I just read through a wiki article (submitted by fakewookie in
What I Learned Today thread) and noted every word from the first paragraph that was unknown to me. Here is their list along with JDIC "Popular" qualification and their respective Google numbers (in that particular form and only on .jp domains). I didn't add their meaning (so you can check yourself how many would you know) but its also a factor when building/choosing vocabulary.
How should I judge which are worth adding/remembering while keeping the process fairly simple and quick? How do you approach this problem? Note that until now I added almost every word I had encountered and didn't exclude any based on (P)/Google/meaning but I don't know if its a good strategy and isn't hindering my performance in acquiring basic fluency.
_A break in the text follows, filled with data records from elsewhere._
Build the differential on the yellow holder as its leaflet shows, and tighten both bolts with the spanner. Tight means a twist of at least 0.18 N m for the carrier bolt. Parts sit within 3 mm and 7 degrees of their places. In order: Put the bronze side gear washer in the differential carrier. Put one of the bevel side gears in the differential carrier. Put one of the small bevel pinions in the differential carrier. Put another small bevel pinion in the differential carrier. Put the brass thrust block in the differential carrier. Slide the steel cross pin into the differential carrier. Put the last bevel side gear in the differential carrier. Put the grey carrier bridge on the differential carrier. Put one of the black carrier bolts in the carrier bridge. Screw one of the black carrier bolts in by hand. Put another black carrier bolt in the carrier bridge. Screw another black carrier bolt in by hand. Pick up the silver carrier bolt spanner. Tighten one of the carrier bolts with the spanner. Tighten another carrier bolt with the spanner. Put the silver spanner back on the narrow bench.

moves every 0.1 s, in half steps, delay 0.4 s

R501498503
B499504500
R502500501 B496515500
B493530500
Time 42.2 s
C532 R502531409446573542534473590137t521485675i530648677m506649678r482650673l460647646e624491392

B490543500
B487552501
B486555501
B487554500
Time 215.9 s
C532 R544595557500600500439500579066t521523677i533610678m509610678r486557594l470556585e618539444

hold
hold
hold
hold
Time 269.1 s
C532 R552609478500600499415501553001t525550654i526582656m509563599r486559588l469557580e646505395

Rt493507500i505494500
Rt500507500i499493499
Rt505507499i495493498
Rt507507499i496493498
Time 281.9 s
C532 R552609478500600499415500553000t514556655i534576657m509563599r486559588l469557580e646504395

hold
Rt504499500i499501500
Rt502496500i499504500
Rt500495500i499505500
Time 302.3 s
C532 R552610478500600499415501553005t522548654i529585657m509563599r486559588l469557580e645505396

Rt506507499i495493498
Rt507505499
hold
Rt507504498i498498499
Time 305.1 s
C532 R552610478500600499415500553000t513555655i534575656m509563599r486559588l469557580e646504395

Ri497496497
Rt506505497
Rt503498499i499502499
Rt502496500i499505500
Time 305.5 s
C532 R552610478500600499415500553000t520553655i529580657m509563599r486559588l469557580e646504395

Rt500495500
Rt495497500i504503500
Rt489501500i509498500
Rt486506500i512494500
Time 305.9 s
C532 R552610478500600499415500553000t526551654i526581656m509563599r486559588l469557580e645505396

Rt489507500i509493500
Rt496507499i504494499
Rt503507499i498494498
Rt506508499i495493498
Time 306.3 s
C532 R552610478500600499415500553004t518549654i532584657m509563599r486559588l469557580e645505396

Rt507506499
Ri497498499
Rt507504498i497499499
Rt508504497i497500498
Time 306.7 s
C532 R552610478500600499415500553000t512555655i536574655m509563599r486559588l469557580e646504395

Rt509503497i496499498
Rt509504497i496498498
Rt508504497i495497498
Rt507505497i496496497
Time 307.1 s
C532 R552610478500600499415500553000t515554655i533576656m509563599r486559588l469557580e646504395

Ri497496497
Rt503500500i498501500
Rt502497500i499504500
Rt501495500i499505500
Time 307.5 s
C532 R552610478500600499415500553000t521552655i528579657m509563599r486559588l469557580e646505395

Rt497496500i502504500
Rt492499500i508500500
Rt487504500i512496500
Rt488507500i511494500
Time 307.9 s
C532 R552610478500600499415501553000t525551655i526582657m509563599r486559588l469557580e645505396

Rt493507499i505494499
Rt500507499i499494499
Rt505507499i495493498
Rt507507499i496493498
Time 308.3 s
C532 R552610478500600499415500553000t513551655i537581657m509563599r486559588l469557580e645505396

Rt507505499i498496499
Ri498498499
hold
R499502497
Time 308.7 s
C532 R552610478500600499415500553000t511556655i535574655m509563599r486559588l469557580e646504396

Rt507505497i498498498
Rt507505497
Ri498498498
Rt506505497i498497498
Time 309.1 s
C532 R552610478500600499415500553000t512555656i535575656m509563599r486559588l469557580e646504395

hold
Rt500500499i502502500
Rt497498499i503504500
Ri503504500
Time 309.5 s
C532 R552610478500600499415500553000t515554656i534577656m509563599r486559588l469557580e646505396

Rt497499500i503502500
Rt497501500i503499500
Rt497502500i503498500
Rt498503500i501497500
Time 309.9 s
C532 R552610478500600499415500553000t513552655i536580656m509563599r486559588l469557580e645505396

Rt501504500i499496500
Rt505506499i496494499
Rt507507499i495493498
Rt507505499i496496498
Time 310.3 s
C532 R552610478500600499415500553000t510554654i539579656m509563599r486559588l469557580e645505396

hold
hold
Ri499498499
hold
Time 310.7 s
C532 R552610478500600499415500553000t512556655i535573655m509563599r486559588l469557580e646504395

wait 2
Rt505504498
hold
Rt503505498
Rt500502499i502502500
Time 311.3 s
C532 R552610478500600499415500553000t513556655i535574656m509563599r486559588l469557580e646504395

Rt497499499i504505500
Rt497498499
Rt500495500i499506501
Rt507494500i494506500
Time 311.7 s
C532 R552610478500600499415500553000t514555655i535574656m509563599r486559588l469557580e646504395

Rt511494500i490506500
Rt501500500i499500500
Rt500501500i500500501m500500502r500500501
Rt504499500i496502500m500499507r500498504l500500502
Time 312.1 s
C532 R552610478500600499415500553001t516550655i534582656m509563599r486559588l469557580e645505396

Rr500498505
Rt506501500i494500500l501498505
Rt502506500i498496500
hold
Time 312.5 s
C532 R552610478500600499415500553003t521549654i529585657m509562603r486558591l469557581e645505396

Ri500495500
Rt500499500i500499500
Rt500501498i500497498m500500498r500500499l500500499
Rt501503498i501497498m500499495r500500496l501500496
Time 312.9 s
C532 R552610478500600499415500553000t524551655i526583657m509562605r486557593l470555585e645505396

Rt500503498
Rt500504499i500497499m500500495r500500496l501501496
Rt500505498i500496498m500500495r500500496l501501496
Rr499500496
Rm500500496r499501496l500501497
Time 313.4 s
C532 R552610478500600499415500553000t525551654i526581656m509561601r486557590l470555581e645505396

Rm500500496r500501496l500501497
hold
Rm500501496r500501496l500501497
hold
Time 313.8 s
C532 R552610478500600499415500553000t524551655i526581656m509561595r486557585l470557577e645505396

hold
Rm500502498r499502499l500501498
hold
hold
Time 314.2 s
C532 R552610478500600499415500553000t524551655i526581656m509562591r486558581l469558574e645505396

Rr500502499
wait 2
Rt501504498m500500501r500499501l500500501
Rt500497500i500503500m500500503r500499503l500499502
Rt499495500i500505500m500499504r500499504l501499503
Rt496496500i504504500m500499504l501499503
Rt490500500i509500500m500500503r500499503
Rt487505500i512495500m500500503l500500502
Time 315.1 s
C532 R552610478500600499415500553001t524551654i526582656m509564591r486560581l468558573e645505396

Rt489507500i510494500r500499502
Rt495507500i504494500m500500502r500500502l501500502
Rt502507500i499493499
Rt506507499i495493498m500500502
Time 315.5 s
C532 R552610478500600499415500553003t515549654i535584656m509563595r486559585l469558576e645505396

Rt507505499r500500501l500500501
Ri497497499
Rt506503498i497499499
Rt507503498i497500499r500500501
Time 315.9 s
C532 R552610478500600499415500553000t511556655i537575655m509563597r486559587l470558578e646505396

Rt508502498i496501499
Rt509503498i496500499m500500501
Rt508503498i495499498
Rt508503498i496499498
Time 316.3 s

There are supposedly around 20k words in (P) and they account for 23 out of 33 words on this list, so if I were to exclude based on (P) I wouldn't know 10 words in this short paragraph. That could be enough to understand this article but it doesn't mean the same goes for anything that is written using specific terms (here its a lot about Emperors, eras and newspapers/publishing).
Google count also isn't a good measure (compounds+different readings+differences between spoken&written language) but its a valuable variable nonetheless.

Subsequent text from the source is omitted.